Dans la nouvelle intitulée«Le Monde de Dieu», Naguib Mahfouz met en scène un vieil homme appelé «Am Ibrahim», employé comme farrache dans une administration. Am Ibrahim, chargé par le directeur administratif d’aller chercher les salaires au service de la comptabilité, ne revient pas. Tous les fonctionnaires présents s’épuisent en hypothèses vaines jusqu’à ce que la police soit alertée. La police se rend au domicile du vieil homme pour constater qu’il a disparu.
Où est Am Ibrahim? C’est là que Naguib Mahfouz fait intervenir dans son récit l’inattendu et la fantaisie, comme inventions de la vie, comme liberté sartrienne de choix et de libération, comme liberté inventive et inventée.

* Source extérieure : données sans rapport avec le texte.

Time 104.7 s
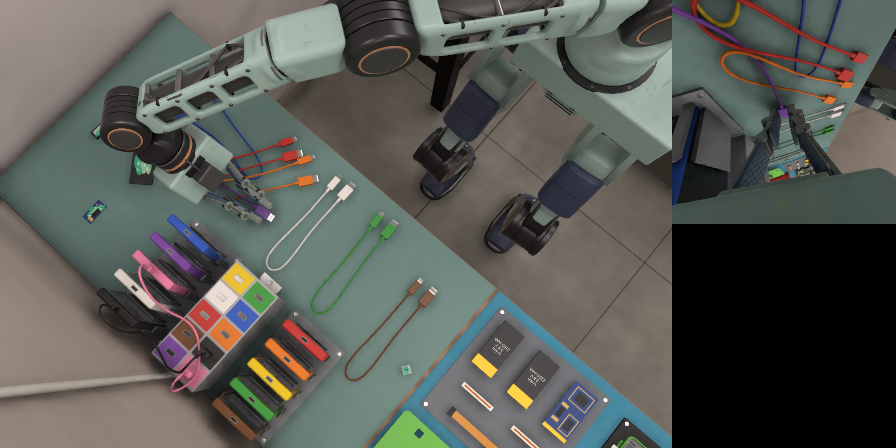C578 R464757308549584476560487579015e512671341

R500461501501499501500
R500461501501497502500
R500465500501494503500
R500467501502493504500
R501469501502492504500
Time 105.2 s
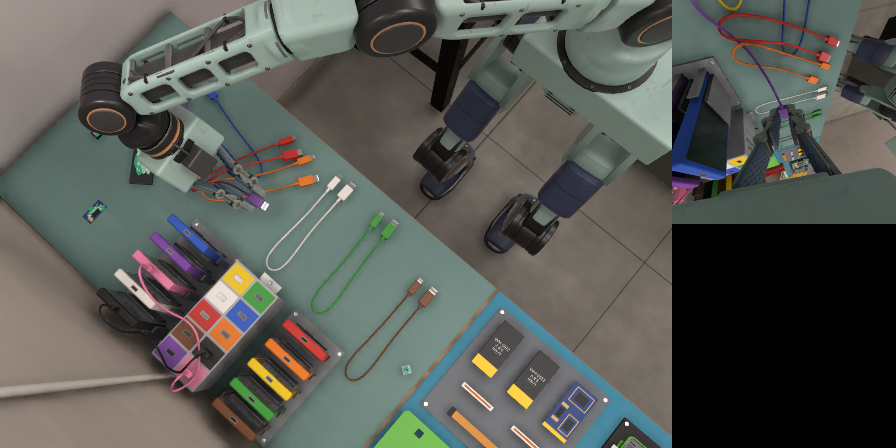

Avec l’argent de la paye, Am Ibrahim est parti à Aboukir, au bord de la mer, en compagnie d’une jeune prostituée, Yasmina, qu’il avait approchée dans le café où elle vendait des billets de loterie.Yasmina, le croyant riche, a accepté de le suivre à Aboukir et d’être sa maîtresse. Elle se montre dure avec lui, l’insulte, exige qu’il lui passe tous ses caprices. Mais il est invariablement heureux. Rien ne l’affecte ni le déçoit, y compris la fin prévue de cette liaison, lorsqu’il aura dépensé tout son argent.
Am Ibrahim, pour la première fois de sa vie, est, non plus l’acteur contraint de ses actes, mais l’auteur libre de ceux-ci. Son bonheur a pour origine le libre choix qu’il vient de faire, pour la première fois de sa vie. En termes sartriens, on pourrait dire qu’il vient de réaliser dans son existence la liberté du pour-soi, l’arrachement à l’en-soi et à son déterminisme chosifiant.
Dans certaines nouvelles, cette liberté est tellement libre qu’elle peut paraître aberrante et irrationnelle. C’est le cas de la nouvelle intitulée «Sur les pas de la belle dame», publiée dans le recueil «Le Monde de Dieu». Dans cette nouvelle, Naguib Mahfouz décrit la longue marche d’un homme qui a décidé de suivre une belle passante et qui s’épuise à mettre ses pas dans les pas de «la belle dame», jusqu’à tomber ridiculement dans une fosse, dont seuls sa tête et son cou parviennent à émerger. Dans cette nouvelle, le narrateur est mû par une espèce de choix personnel absolu, indépendant des circonstances, des obstacles et des difficultés.
La liberté «sartrienne» du narrateur dans cette nouvelle de Mahfouz est d’une telle indétermination qu’elle permet une certaine forme d’excès et d’insignifiance, comme si c’était le luxe de la liberté de permettre l’avènement du n’importe quoi.
L’œuvre de Naguib Mahfouz donne une illustration particulièrement pertinente de la conception sartrienne de la liberté comme projet, invention et libre choix.